Post by Laoupdate on Feb 3, 2005 0:26:47 GMT -5
LIMA, Peru (Reuters) - A Peruvian baby dubbed the "Little Mermaid" because she was born with a rare condition in which her legs are fused, will have surgery this month to try to separate them, doctors said.
Nine-month-old Milagros Cerron -- her name means miracles in Spanish -- is one of only a handful of the estimated 1-in-60,000 to 100,000 people born with sirenomelia, or mermaid syndrome, to have lived more than a few hours, experts say.
For Luis Rubio, the doctor leading the Peruvian team that will cut her legs apart in Lima on Feb. 24, the past year has been a crash course in tackling a condition he had read about in textbooks but never expected to have to treat.
Doctors believe there may only be one other surviving "mermaid" -- 16-year-old American Tiffany Yorks, whose legs were separated when she was a few months old.
Experts say sirenomelia is about as rare as conjoined twins but is nearly always fatal because most sufferers lack kidneys or have other complications.
"It is very, very rare," said Prof.
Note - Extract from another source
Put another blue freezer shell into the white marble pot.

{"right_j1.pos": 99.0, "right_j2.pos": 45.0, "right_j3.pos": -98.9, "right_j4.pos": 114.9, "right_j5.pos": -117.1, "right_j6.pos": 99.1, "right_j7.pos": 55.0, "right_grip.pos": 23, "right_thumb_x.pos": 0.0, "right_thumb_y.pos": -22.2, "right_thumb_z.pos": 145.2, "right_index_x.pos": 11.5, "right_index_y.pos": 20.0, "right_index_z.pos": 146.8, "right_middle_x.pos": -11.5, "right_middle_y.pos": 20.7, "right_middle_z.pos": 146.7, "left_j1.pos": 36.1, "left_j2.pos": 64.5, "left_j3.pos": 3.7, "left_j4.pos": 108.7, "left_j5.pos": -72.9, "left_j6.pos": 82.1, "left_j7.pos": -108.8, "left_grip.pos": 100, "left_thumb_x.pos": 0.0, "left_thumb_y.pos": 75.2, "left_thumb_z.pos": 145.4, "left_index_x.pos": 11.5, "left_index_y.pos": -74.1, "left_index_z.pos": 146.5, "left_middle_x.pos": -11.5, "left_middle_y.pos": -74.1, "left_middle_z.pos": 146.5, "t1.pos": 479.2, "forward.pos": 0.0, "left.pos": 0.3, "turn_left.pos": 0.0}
Pierpaolo Mastroiacovo, director of the Rome-based International Center of Birth Defects. "The presence of renal agenesis (absence or imperfect development) makes survival very rare and improbable."
From the waist up, Milagros smiles and babbles like any healthy infant. Below the waist, her stomach merges seamlessly into her legs, which are joined all the way to her heels.
With her tiny feet splayed in a 'V', the impression of a mermaid's forked tail is complete.
The bones of both legs are visible and move separately, "as if she wanted to get free of this sack," Rubio said.
He took on Milagros' case when she was two days old and is treating her in a City Hall-funded mobile "solidarity hospital" run out of old buses in a poor northern district of Lima.